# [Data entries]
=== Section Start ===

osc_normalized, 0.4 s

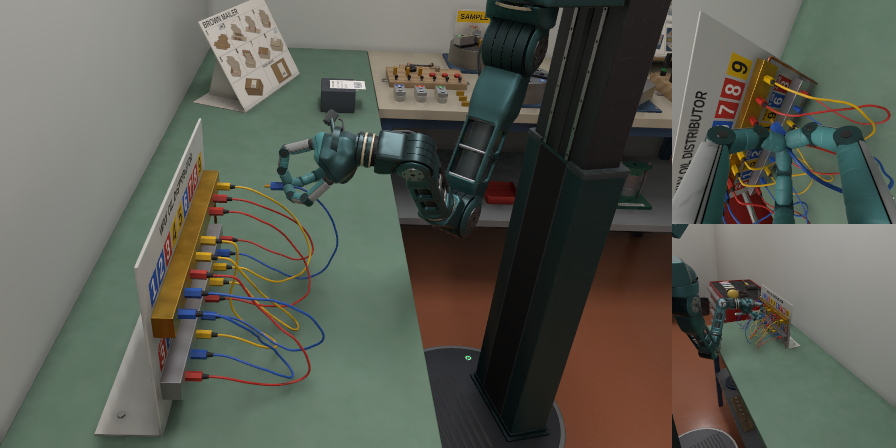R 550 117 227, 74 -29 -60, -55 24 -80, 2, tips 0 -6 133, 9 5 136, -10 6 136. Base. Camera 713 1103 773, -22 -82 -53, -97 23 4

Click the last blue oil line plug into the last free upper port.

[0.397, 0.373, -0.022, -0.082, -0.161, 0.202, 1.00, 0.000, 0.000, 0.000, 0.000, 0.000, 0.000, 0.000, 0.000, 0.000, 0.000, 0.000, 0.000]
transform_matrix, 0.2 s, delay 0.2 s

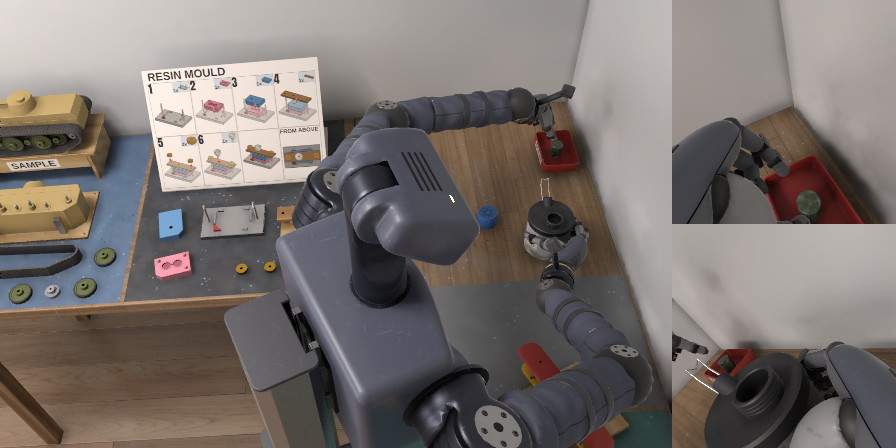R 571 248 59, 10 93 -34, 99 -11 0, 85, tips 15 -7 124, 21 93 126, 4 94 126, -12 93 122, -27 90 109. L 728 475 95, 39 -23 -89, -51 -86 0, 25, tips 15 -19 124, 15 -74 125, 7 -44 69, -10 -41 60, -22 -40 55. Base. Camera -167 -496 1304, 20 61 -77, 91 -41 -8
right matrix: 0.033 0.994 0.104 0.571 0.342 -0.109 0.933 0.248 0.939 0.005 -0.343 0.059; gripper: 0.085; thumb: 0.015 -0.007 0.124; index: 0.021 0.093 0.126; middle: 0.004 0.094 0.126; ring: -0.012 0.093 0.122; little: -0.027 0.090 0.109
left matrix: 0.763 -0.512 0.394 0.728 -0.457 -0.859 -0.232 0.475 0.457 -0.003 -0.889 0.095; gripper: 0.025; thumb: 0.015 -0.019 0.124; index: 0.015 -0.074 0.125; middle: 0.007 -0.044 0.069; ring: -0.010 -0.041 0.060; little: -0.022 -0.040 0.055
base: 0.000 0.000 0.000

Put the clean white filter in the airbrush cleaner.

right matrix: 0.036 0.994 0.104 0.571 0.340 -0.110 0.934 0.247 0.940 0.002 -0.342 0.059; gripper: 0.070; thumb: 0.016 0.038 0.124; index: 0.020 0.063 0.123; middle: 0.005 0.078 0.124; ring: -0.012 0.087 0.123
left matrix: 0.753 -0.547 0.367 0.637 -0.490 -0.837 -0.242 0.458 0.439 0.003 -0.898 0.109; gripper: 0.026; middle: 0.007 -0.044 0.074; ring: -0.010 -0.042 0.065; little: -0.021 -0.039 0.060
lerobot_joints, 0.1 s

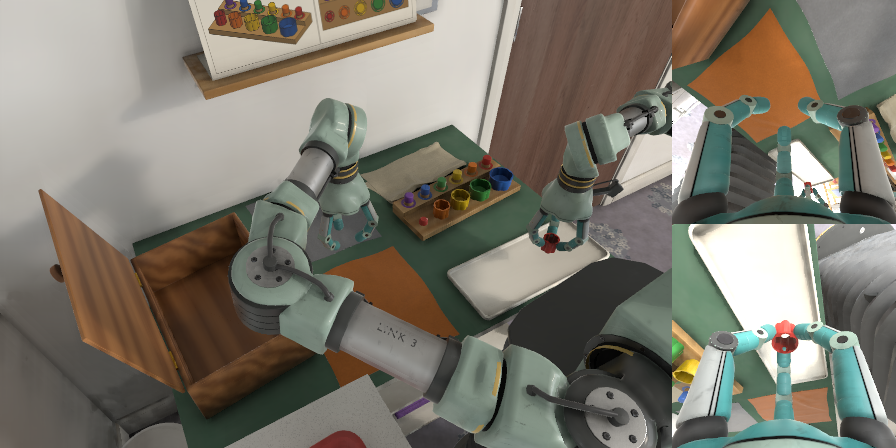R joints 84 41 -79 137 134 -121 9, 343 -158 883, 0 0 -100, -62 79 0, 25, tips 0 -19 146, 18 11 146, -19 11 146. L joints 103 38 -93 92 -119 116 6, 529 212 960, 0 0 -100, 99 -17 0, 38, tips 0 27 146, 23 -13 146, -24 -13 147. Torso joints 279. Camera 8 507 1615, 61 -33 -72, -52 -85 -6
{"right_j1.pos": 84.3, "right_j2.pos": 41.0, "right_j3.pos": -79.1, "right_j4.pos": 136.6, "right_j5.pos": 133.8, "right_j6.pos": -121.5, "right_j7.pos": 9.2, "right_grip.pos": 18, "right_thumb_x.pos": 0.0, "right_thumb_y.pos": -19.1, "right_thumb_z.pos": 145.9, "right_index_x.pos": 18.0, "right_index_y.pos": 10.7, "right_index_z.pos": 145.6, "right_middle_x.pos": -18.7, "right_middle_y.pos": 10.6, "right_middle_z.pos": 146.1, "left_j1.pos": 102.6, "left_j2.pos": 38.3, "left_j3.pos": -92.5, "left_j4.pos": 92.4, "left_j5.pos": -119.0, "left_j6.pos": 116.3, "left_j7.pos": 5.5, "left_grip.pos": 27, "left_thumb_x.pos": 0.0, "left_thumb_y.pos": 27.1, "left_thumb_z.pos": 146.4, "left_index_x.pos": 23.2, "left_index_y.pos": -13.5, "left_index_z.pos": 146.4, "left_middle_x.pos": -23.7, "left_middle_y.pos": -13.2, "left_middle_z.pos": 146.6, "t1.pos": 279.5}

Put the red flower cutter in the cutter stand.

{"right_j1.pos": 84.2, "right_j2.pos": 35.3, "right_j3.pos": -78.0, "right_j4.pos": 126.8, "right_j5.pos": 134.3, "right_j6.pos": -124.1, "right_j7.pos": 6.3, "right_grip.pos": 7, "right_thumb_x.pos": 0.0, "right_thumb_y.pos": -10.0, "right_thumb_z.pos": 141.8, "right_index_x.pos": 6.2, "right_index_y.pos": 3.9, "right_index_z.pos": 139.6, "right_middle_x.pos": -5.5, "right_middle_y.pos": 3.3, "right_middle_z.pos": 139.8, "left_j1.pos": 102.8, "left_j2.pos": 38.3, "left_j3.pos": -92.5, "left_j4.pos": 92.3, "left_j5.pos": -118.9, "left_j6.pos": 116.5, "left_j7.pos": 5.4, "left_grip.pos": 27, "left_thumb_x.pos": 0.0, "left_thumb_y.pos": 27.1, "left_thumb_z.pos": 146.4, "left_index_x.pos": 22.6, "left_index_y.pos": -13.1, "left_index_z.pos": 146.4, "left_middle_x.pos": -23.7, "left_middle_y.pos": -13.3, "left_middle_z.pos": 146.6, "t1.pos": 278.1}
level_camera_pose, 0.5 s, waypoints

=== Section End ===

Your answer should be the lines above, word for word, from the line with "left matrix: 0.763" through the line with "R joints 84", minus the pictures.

left matrix: 0.763 -0.512 0.394 0.728 -0.457 -0.859 -0.232 0.475 0.457 -0.003 -0.889 0.095; gripper: 0.025; thumb: 0.015 -0.019 0.124; index: 0.015 -0.074 0.125; middle: 0.007 -0.044 0.069; ring: -0.010 -0.041 0.060; little: -0.022 -0.040 0.055
base: 0.000 0.000 0.000

Put the clean white filter in the airbrush cleaner.

right matrix: 0.036 0.994 0.104 0.571 0.340 -0.110 0.934 0.247 0.940 0.002 -0.342 0.059; gripper: 0.070; thumb: 0.016 0.038 0.124; index: 0.020 0.063 0.123; middle: 0.005 0.078 0.124; ring: -0.012 0.087 0.123
left matrix: 0.753 -0.547 0.367 0.637 -0.490 -0.837 -0.242 0.458 0.439 0.003 -0.898 0.109; gripper: 0.026; middle: 0.007 -0.044 0.074; ring: -0.010 -0.042 0.065; little: -0.021 -0.039 0.060
lerobot_joints, 0.1 s

R joints 84 41 -79 137 134 -121 9, 343 -158 883, 0 0 -100, -62 79 0, 25, tips 0 -19 146, 18 11 146, -19 11 146. L joints 103 38 -93 92 -119 116 6, 529 212 960, 0 0 -100, 99 -17 0, 38, tips 0 27 146, 23 -13 146, -24 -13 147. Torso joints 279. Camera 8 507 1615, 61 -33 -72, -52 -85 -6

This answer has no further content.